腰痛は正しく理解すれば、比較的早期に改善させることができます。
さらに、ぎっくり腰の再発率を低下させることも
できます。

この記事では、ぎっくり腰、非特異的腰痛を中心に、腰痛施術にあたる施術家が必ず押さえておくべき間違った腰痛の知識、腰痛施術のポイント、再発する原因について分かりやすく説明しています。

腰痛の85%は、画像検査は明らかな異常のみられない「非特異的腰痛」といわれています。そう、腰痛のほとんどは腰に原因がないということなんです。そして、ぎっくり腰の再発率を研究した論文によると、12ヵ月以内での再発率は73%に上るといいます1)

腰痛施術に現役で携わる柔道整復師の経験とデータを元に、具体的な腰痛施術の方法を説明します。

Contents

腰痛が治らない理由は…、
実は腰痛に関する”常識”がそもそも間違っていた!!

腰痛施術は進化している?腰痛患者は毎年伸び続けています。なぜこれだけ医療が進歩しているにもかかわらず、そしてこれだけ整形外科が増え、整骨院などの治療院も増え続けているのに腰痛の患者さんは減少しないのでしょうか?
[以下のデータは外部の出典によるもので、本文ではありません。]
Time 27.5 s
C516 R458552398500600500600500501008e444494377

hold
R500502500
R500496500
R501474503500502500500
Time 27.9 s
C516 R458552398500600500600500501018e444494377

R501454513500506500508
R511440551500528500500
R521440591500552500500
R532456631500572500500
さらにここ数年、治療院業界では各地で腰痛をはじめとする技術セミナーが毎週のように行われています。医療が進歩し、また私たち施術家の技術力も確実に向上しているはずなのに、一体なぜ腰痛の患者さんは減らないのでしょうか?

その理由は、いたってシンプルです。そう、腰痛に対する知識がそもそも間違っているからです。治るわけのない治療を続けても治ることはありません。これが答えです。
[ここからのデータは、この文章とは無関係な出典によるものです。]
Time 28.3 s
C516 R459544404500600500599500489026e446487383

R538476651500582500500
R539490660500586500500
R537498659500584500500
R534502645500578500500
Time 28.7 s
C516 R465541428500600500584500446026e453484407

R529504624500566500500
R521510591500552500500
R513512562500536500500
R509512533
では、一体何が間違っているのでしょうか?そしてなぜ治らないのでしょうか?わかりやすく説明させていただきますね。

なぜストレッチをしても腰痛は治らないのか? -腰痛と柔軟性の関係

腰痛とストレッチ多くの先生は「硬いから腰痛になるんだよ」と言います。だから、患者さんも「私硬いから…」と、こういうわけです。だから、施術でストレッチをはじめとする柔軟性を高める施術がよく行われます。そこでよく行われるのがスタティックストレッチ(静的ストレッチ)ですね。スタティックストレッチというのは、20~30秒ほど持続するストレッチで、柔軟性の向上にとても有効とされています。
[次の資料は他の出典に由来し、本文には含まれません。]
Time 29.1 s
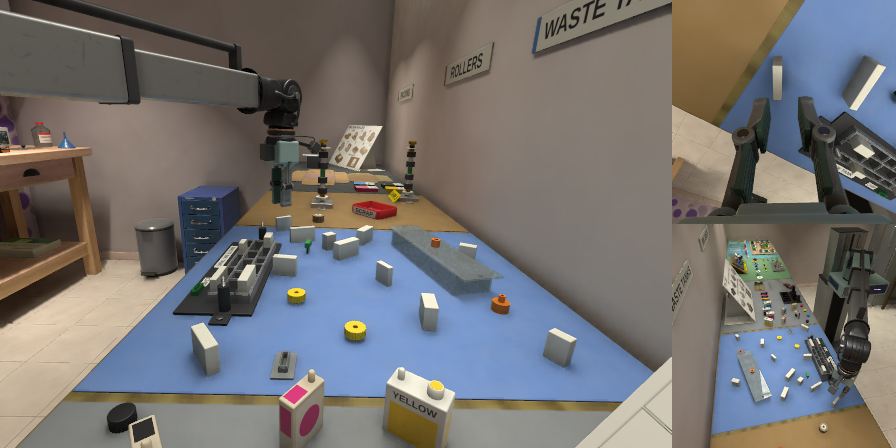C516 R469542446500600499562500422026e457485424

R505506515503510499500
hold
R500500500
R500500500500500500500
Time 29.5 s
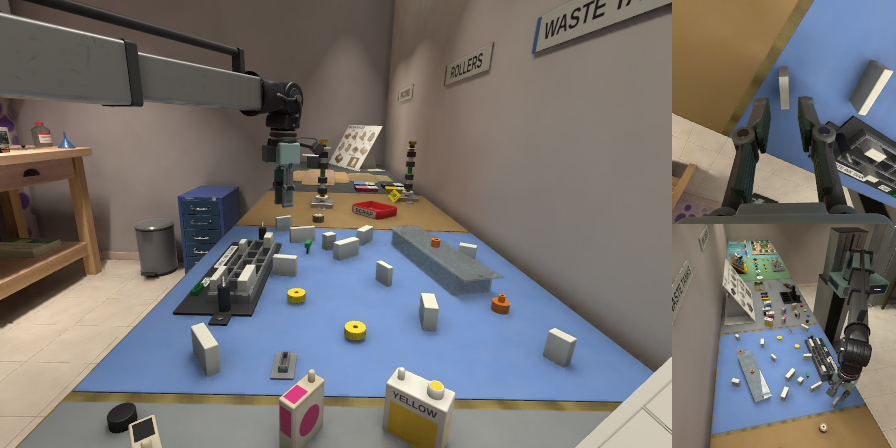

さて、本当に身体が硬いから腰痛になるのでしょうか?もちろん、最低限の柔軟性は必要ですが、ストレッチだけで本当に腰痛が治るでしょうか?答えは「ノー」です。もちろん、ストレッチ等によって腰痛が改善するケースはあるかもしれません。でも、それは腰痛を根本的に改善したということではありません。なぜなら、柔軟性を高めても腰痛にはなるからです。例えばバレリーナや新体操の選手は腰痛にならないでしょうか?ってことです。柔軟性を高めたところで、腰痛は治らないのです。

–ストレッチしてはいけない筋肉がある???

腰のストレッチストレッチには様々な効果があります。柔軟性の向上、筋の粘弾性の向上、血流量の増大など、他にも様々な効果が期待できます。しかし、ここで注意しておかなければならないことがあります。それは、「筋出力が低下する」ということです。どういうことかというと、スタティックストレッチによって伸張された筋は、「抑制」といって力が入りにくくなってしまうのです。ということは、本来安定性に寄与している筋に対してスタティックストレッチを行えば、安定性を損なってしまうということになります。だから注意が必要なんです。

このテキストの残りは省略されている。